PETITE FÊTE D’ENTREPRISE DE LA MORT Christophe Busch nous fait une visite guidée de l’arrière-pays d’Auschwitz, où les touristes ne viennent jamais : les complexes industriels du géant de la chimie IG Farben – au moins quatre fois la superficie d’Auschwitz – qui crachent de la fumée à ce jour, où des centaines de milliers de travailleurs forcés ont fabriqué des munitions et du caoutchouc jusqu’à mourir d’épuisement et de privation.
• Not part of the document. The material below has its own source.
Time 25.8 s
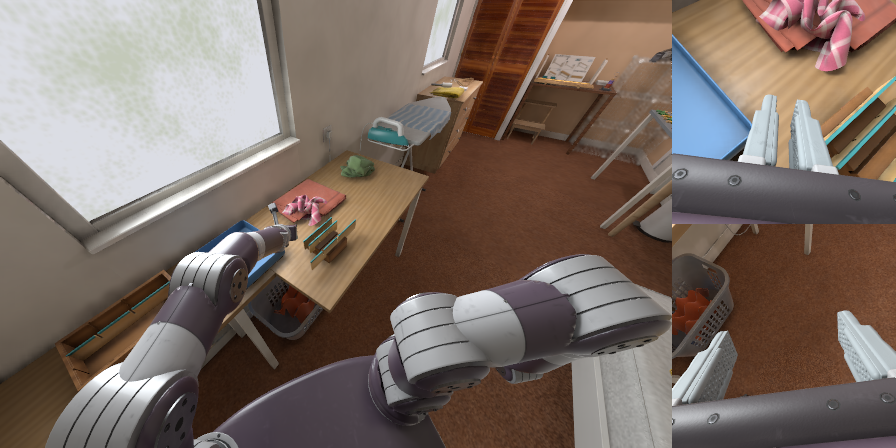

Chaque fois que nous tentons de garer la voiture, l’agent de sécurité nous chasse des barrières fermées. Partout dans la région, on aperçoit des rangées et des rangées de box de garage en
béton. Il ne s’agit pas de souvenirs de l’époque communiste comme le prétend la génération actuelle de Polonais, mais d’hébergements d’urgence pour les travailleurs forcés du camp. Dans tout l’arrondissement, on tombe sur des bornes iconiques du camp, des vestiges de baraques, des garages militaires, des dépôts de pommes de terre, des ruines d’usines. Busch: “Beaucoup de gens pensent qu’Auschwitz ne comporte que les deux camps conservés dans la zone délimitée de l’Unesco, et cela permet de continuer à prétendre qu’il s’agissait d’une enclave allemande dont la population locale ignorait tout ou presque. La réalité est qu’on ne pouvait pas ne pas le voir, parce que toute la région était parsemée de preuves de l’existence des camps et du travail forcé, et parce que les Juifs d’Oświęcim, la petite ville située juste à côté du camp dont plus de la moitié de la population était juive, ont disparu en peu de temps. Il est vrai que le camp était dirigé par des nazis et des collaborateurs, mais ils n’ont pas choisi cette région reculée sans raison : la population locale y était considérablement antisémite.” Par une porte arrière, on arrive à la Kommandatur, où résidaient Höss, sa famille et ses officiers. Derrière la maison coule la Sola, dans laquelle
les enfants pouvaient nager. Dans le jardin se dressait une espèce rare de cerisiers du Japon. L’odeur des fleurs masquait l’odeur du crématoire, situé à peine cent mètres plus loin, caché derrière un muret. Cassiers: “Ils vivaient littéralement sur leur lieu de travail et n’éprouvaient aucune honte.” Busch: “Auschwitz n’était pas la Sibérie pour les nazis envoyés ici : l’élite du IIIe Reich se retrouvait ici. Les villes allemandes étaient bombardées et sur le front de l’Est, il fallait se battre dans les tranchées. Mais ici, on était en sécurité et on disposait de tout le luxe possible. Plus loin, il y avait une grande salle, la SS-Küche, où ils organisaient des spectacles de théâtre, des projections de film, des conférences et des
concerts.” Cassiers: “Pour beaucoup, cela reste une énigme qu’après avoir passé une journée à gazer, certains bourreaux pouvaient paisiblement écouter du Bach ou du Wagner, mais je commence à comprendre. L’art faisait office de marque de supériorité. Le raisonnement tordu qu’ils ne pouvaient pas être des barbares s’ils appréciaient la grande musique. ” Busch: “Il y a dix ans, un album de photos a fait surface, avec des images de l’adjudant du commandant du camp, Karl-Friedrich Höcker. Cet album contient des photos invraisemblables, prises au barrage sur la rivière Sola, où on devine l’atmosphère d’une joyeuse petite fête d’entreprise : des gens qui dansent et rient, un accordéon,
tout le monde de bonne humeur, un véritable moment de team building. Entretemps, nous savons avec précision quand ces photos ont été prises: le 15 juillet 1944, six mois avant la libération du camp. Ce jour-là, les participants avaient reçu une distinction honorifique pour avoir gazé et incinéré 320 000 Juifs hongrois en à peine deux mois. Cela méritait d’être dignement célébré et démontrait qu’ils devenaient de plus en plus professionnels et efficaces. Alors qu’à ce moment, ils auraient déjà pu savoir que la guerre était perdue. Mais jusqu’à la toute fin, ils ont continué à construire et à étendre le camp : quelques semaines avant sa libération, lorsqu’on entendait déjà les canons russes, ils ont encore inauguré un hôpital.”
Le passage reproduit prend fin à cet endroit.